You already know about Code Maat. Now we’re going to use it to analyze change frequencies. The git output is fine for humans but too verbose for a tool. The following command generates a more compact version:

 
prompt>​ git log --pretty=format:'[%h] %an %ad %s' --date=short \
 
--numstat --before=2013-11-01

Code Maat is strict about its input. (It doesn’t have to be—it’s just easier to write a parser if we can ignore special cases.) Here are the rules:

  • Everything except --before is mandatory.

  • Use the --before to get a reproducible, historical output in this example. Here we include all commits before that given date. It’s our temporal period of interest for this analysis.

  • If you want to analyze the complete evolution, just leave out the flag.

  • Specify an optional start date through the --after flag.

As long as you keep the supported log format, you’re free to vary and combine different filtering options.

To persist the log information, just redirect the git output to a file. For example:

 
prompt>​ git log --pretty=format:'[%h] %an %ad %s' --date=short \
 
--numstat --before=2013-11-01 > maat_evo.log

This will result in a file maat_evo.log in your current directory. Before we feed this file to Code Maat, let’s open it and take a look. You will see a logfile with the same type of information as shown in the earlier example.

images/Chp3_GitLogSketchComp.png

Inspect the Data

Inspecting the input data is a good starting point. Code Maat provides a summary option that presents an overview of the information in the log. Once you’ve installed Code Maat as described on the distribution page,[10] fire up the tool by entering the following command—we’ll discuss the options in just a minute:

 
prompt>​ maat -l maat_evo.log -c git -a summary
 
statistic,value
 
number-of-commits,88
 
number-of-entities,45
 
number-of-entities-changed,283
 
number-of-authors,2

The -a flag specifies the analysis we want. In this case, we’re interested in a summary. In addition, we need to tell Code Maat where to find the logfile (-l maat_evo.log) and which version-control system we’re using (-c git). That’s it. These three options should cover most use cases.

The summary statistics displayed above are generated as comma-separated values (CSV). The first line, statistic,value, specifies the heading of each column.

For our purposes, the row number-of-entities-changed holds the interesting data. During our specified development period, the different modules in the system have been changed 283 times. Let’s see whether we can find any patterns in those changes.

Use CSV Output

images/aside-icons/tip.png

Code Maat is designed to be minimalistic. It just collects the results. By generating output as CSV, a well-supported text format, the output can be read by other programs. You can import the CSV into a spreadsheet or, with a little scripting, populate a database with the data.
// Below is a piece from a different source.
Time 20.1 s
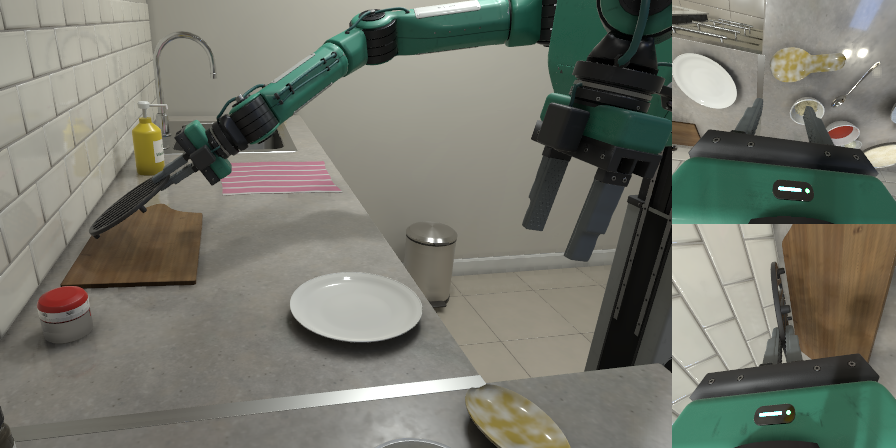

This model allows you to build more elaborate visualizations and analyses on top of Code Maat. Pure text is the universal interface.

Analyze Change Frequencies

Now that you have the modification data, the next step is to analyze the distribution of those changes across modules. To analyze change frequencies, specify the revisions analysis:

 
prompt>​ maat -l maat_evo.log -c git -a revisions
 
entity,n-revs
 
src/code_maat/analysis/logical_coupling.clj,26
 
src/code_maat/app/app.clj,25
 
src/code_maat/core.clj,21
 
test/code_maat/end_to_end/scenario_tests.clj,20
 
project.clj,19
 
...

The revisions analysis results in two columns: an entity column specifying the name of a source code module, and n-revs, stating the number of revisions of that module.
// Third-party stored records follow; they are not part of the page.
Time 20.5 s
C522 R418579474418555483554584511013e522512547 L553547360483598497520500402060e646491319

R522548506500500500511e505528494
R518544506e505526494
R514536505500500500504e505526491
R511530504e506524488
The output is sorted on the number of revisions. That means our most frequently modified candidate is logical_coupling.clj with 26 changes, followed by 25 changes to the fuzzily named app.clj. I named it—I really should know better.
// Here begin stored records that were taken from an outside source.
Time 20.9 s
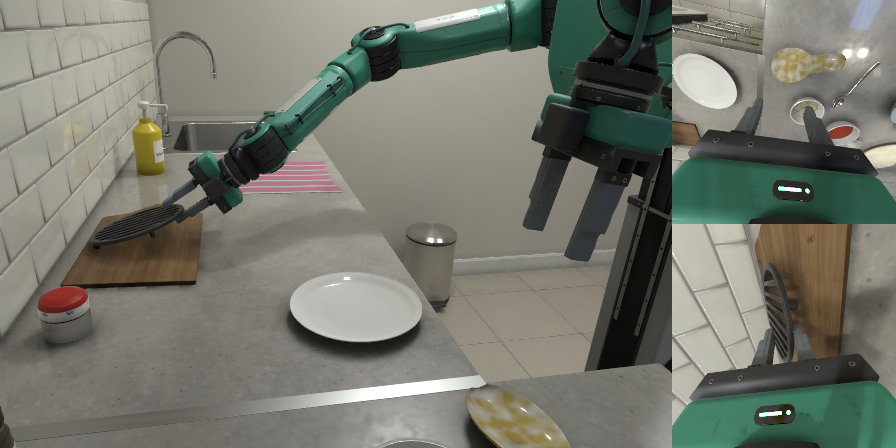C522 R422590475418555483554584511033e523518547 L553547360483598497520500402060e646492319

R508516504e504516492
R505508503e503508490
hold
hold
Thanks to the revisions analysis, you identified the parts of the code with most developer activity. Sure, the number of commits is a rough metric, but we’ll meet more elaborate measures later. As you saw earlier in See That Hotspots Really Work, the relative number of commits is a surprisingly good predictor of defects and design issues. Its simplicity makes it an attractive starting point.